このページの本文へ移動

植物防疫所

メニュー

国際急送便で輸入された外国貨物の積替陸路輸送取締実施要領

令和3年2月25日 2消安第4911号消費・安全局長通知

(目的及び定義)

第1 国際急送便として輸入された外国貨物について、植物防疫法(昭和25年法律第151号。以下「法」という。)第8条第1項及び第3項に基づく輸入植物等(植物又は輸入禁止品及び容器包装。以下「植物等」という。)の検査(以下「輸入検査」という。)を行うに当たり、当該植物等が輸入された飛行場(植物防疫法施行規則(昭和25年農林省令第73号。以下「規則」という。)第6条第2号に掲げるもの(以下「指定飛行場」という。)に限る。)から、別の港又は飛行場(同条第1号又は第2号に掲げるものに限る。以下「指定海空港」という。)に陸路輸送する場合の取締りを斉一、かつ円滑に実施するため、この要領を定める。

2 この要領において「国際急送便」とは、小包又は物品について、そのサービスが提供されている間を通じて追跡及び管理され、迅速に収集、運搬及び配達されるものをいう。

3 この要領において「密閉形輸送機器」とは、「消毒貨物の積替え陸路輸送取締実施要領」(昭和61年1月30日付け61農蚕第473号農蚕園芸局長通達)の別表1に掲げる基準に適合するものをいう。

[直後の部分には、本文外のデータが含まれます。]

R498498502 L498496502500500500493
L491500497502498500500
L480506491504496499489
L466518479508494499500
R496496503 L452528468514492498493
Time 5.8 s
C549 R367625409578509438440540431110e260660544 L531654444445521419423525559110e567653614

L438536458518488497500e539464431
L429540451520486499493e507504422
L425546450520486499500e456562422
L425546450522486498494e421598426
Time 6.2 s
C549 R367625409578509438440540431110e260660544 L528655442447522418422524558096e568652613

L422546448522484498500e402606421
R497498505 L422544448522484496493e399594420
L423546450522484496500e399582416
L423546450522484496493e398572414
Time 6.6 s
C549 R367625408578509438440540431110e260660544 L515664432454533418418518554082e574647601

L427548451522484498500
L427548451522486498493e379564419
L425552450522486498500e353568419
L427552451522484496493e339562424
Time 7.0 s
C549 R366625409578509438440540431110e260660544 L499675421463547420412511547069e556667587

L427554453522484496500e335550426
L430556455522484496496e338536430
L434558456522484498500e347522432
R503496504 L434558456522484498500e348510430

4 この要領において「密閉された貨物」とは、次のいずれかに該当するものをいう。

(1)密閉型輸送機器に積載された貨物

(2)密閉型輸送機器以外の航空貨物用輸送器具に積載された貨物であって、ビニールシート等で厳重に被うことにより、密閉性が保たれているもの

5 この要領において「積替陸路輸送」とは、国際急送便として輸入された密閉された貨物を指定飛行場に卸下した後、開扉又は開封することなく、密閉形輸送機器に積み替えて、輸入検査のため、仕向け先の指定海空港に陸路輸送することをいう。

6 この要領において「国際急送便事業者」とは、貨物利用運送事業法(平成元年法律第82号)第20条又は第45条第1項の許可を受けて国際急送便に係る事業を行う者をいう。

 

(積替陸路輸送の申請)

第2 植物防疫所(植物防疫事務所、支所及び出張所を含む。以下同じ。)の植物防疫官は、その管轄する地域内にある指定飛行場に、国際急送便として密閉された貨物が輸入される場合において、当該密閉された貨物に係る国際急送便事業者から、積替陸路輸送した後に輸入検査を受けることを希望する旨の申出があったときは、あらかじめ、別記様式による「国際急送便陸路輸送計画書」(以下「輸送計画書」という。)を提出させるものとする。

 

(積替陸路輸送の条件)

第3 植物防疫官は、国際急送便事業者から輸送計画書の提出があった場合には、次に掲げる条件の全てを満たし、かつ、その取締りが可能であると認めたときは、積替陸路輸送を行わせるものとする。

(1)積替陸路輸送に用いる機器は、密閉形輸送機器であること。

(2)
積替えは、卸下した指定飛行場内における植物防疫官が指定した場所で行われること。

(3)
積替陸路輸送後における輸入検査は、輸送先の指定海空港を管轄する植物防疫所(以下「検査担当植物防疫所」という。)の植物防疫官が指定する場所で行われること。

(4)国際急送便事業者により、輸送先の指定海空港において、植物防疫官が輸入検査を適切に実施するための環境が整備されていること。

(5)国際急送便事業者により、密閉形輸送機器に封印がなされていること。

(6)輸送中に事故が生じた場合に、輸送計画書を提出した植物防疫所に直ちに連絡し、必要な措置を講ずる体制が整えられていること。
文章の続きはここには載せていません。